PR

産経WEST 産経WEST

【春高バレー】洛南「完全優勝」達成 楽しいバレー追求し栄冠

Messenger
第71回春の高校バレー決勝 男子 清風(大阪)対洛南(京都) 優勝し、胴上げされる洛南の山本龍主将=13日、武蔵野の森総合スポーツプラザ(福島範和撮影)
第71回春の高校バレー決勝 男子 清風(大阪)対洛南(京都) 優勝し、胴上げされる洛南の山本龍主将=13日、武蔵野の森総合スポーツプラザ(福島範和撮影)
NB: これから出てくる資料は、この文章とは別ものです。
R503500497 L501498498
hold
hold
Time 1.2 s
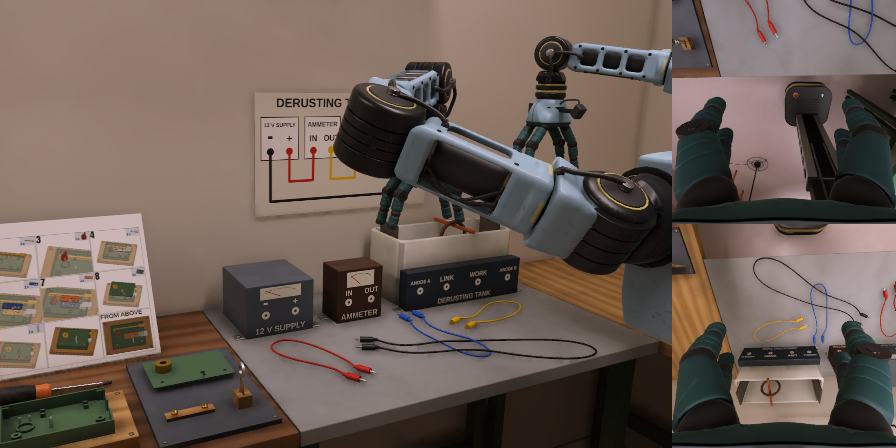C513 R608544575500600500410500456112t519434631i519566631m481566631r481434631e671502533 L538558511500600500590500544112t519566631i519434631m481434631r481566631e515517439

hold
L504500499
 バレーボールの全日本高校選手権最終日は13日、東京・調布市武蔵野の森総合スポーツプラザで決勝が行われ、男子は洛南(京都)が14大会ぶり2度目の優勝を果たした。洛南は大塚、垂水の強打が有効で堅守も光り、初優勝を狙った清風(大阪)を3-0で破った。

 最後まで強気に攻めた洛南が、栄冠を奪い取った。マッチポイントで、主将の山本龍(3年)が相手スパイクをがっちりとブロックしてストレート勝ち。選手たちは握手を交わし、喜びを分かち合った。
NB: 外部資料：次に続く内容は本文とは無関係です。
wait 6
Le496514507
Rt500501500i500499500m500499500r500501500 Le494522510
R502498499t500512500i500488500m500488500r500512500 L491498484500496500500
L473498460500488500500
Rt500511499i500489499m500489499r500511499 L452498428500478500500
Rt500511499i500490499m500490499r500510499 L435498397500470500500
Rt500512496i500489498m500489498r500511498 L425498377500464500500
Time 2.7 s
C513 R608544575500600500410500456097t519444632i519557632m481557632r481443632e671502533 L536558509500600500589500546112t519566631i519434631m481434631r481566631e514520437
 全5試合で1セットも落とさない「完全優勝」の達成。山本は「最高の気分。自分たちが楽しくバレーをやった結果」と歓喜に浸った。

 ダブルエースが覚醒した。第1セットから大塚達宣(たつのり)(3年)がバックアタックを次々と打ち込む。第2セットは垂水優芽(ゆうが)(3年)が「大塚に負けたくない思いがある」と本領発揮。最高到達点340センチの跳躍力を生かしたスパイクを繰り出す。清風の3枚ブロックをものともせず、2人で得点を量産した。

 険しい道のりだった。前回大会は準優勝で涙をのんだ。優勝候補とされた昨夏の全国高校総体は市尼崎(兵庫)に決勝で屈した。その後チームは重苦しい空気に陥った。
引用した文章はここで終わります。